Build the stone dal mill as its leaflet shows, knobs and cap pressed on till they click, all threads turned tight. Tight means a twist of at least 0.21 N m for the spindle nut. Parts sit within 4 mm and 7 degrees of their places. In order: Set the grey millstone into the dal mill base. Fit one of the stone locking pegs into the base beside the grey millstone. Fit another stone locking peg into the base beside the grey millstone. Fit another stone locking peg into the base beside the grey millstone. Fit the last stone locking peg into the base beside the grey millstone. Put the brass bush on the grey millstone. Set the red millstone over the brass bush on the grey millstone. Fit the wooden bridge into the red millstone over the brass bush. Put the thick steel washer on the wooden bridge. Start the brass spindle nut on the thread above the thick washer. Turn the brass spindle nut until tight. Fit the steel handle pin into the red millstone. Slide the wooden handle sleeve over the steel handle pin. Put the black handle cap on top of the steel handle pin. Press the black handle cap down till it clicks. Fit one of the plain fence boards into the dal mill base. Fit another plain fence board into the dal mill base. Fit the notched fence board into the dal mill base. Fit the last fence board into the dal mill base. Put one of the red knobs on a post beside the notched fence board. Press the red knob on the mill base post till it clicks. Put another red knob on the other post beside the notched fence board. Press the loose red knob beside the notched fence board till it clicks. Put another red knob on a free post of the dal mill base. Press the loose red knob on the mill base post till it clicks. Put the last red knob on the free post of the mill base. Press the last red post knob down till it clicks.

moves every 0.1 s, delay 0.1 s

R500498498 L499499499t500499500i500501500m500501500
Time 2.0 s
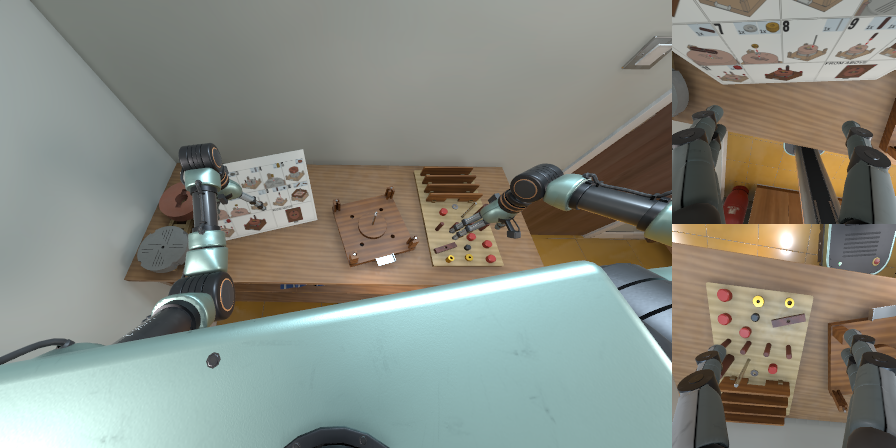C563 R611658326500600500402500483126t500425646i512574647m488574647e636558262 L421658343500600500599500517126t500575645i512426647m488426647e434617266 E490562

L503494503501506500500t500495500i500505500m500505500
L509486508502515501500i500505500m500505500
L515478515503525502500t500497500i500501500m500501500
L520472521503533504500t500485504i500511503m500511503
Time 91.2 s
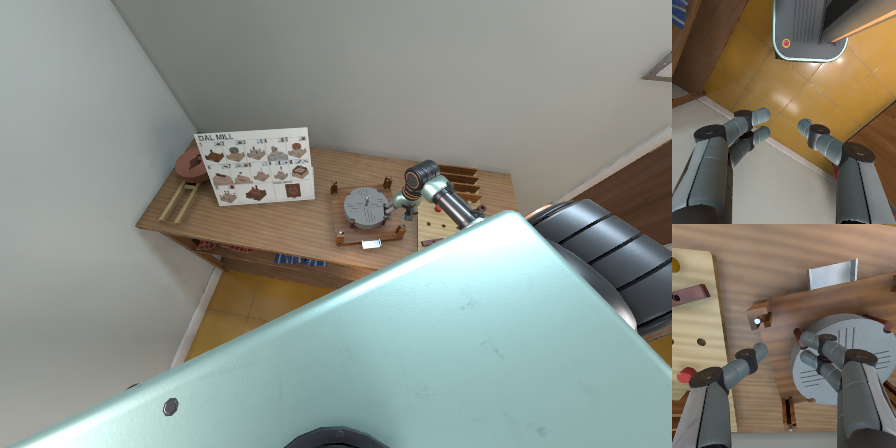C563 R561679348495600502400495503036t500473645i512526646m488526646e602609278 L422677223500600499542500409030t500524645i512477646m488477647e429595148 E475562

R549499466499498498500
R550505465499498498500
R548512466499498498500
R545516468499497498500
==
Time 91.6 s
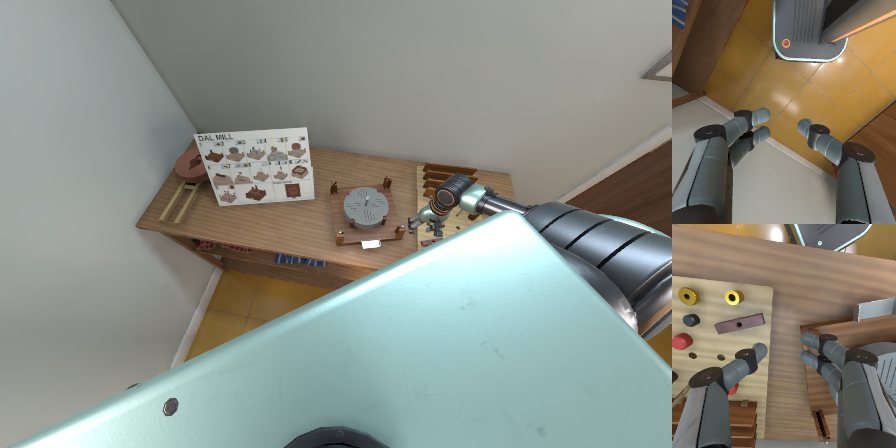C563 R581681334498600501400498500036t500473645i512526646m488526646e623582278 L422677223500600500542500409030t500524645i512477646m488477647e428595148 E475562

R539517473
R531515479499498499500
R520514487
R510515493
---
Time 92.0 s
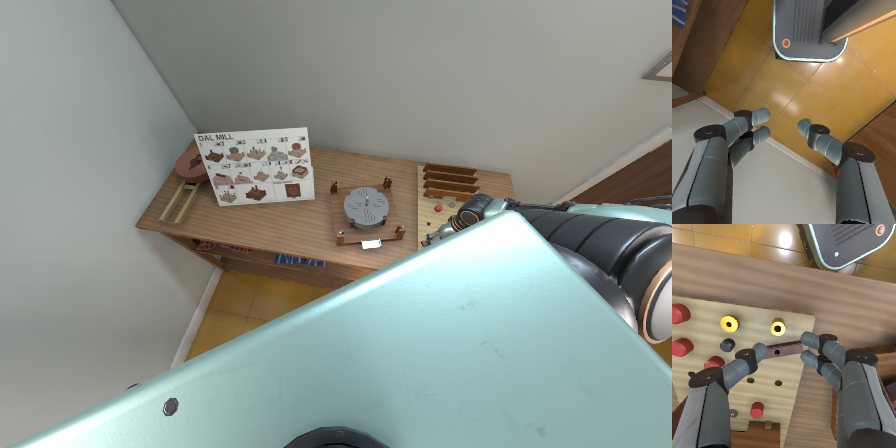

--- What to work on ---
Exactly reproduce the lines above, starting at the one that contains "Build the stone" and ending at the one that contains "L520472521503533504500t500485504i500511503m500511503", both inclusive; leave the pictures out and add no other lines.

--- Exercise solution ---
Build the stone dal mill as its leaflet shows, knobs and cap pressed on till they click, all threads turned tight. Tight means a twist of at least 0.21 N m for the spindle nut. Parts sit within 4 mm and 7 degrees of their places. In order: Set the grey millstone into the dal mill base. Fit one of the stone locking pegs into the base beside the grey millstone. Fit another stone locking peg into the base beside the grey millstone. Fit another stone locking peg into the base beside the grey millstone. Fit the last stone locking peg into the base beside the grey millstone. Put the brass bush on the grey millstone. Set the red millstone over the brass bush on the grey millstone. Fit the wooden bridge into the red millstone over the brass bush. Put the thick steel washer on the wooden bridge. Start the brass spindle nut on the thread above the thick washer. Turn the brass spindle nut until tight. Fit the steel handle pin into the red millstone. Slide the wooden handle sleeve over the steel handle pin. Put the black handle cap on top of the steel handle pin. Press the black handle cap down till it clicks. Fit one of the plain fence boards into the dal mill base. Fit another plain fence board into the dal mill base. Fit the notched fence board into the dal mill base. Fit the last fence board into the dal mill base. Put one of the red knobs on a post beside the notched fence board. Press the red knob on the mill base post till it clicks. Put another red knob on the other post beside the notched fence board. Press the loose red knob beside the notched fence board till it clicks. Put another red knob on a free post of the dal mill base. Press the loose red knob on the mill base post till it clicks. Put the last red knob on the free post of the mill base. Press the last red post knob down till it clicks.

moves every 0.1 s, delay 0.1 s

R500498498 L499499499t500499500i500501500m500501500
Time 2.0 s
C563 R611658326500600500402500483126t500425646i512574647m488574647e636558262 L421658343500600500599500517126t500575645i512426647m488426647e434617266 E490562

L503494503501506500500t500495500i500505500m500505500
L509486508502515501500i500505500m500505500
L515478515503525502500t500497500i500501500m500501500
L520472521503533504500t500485504i500511503m500511503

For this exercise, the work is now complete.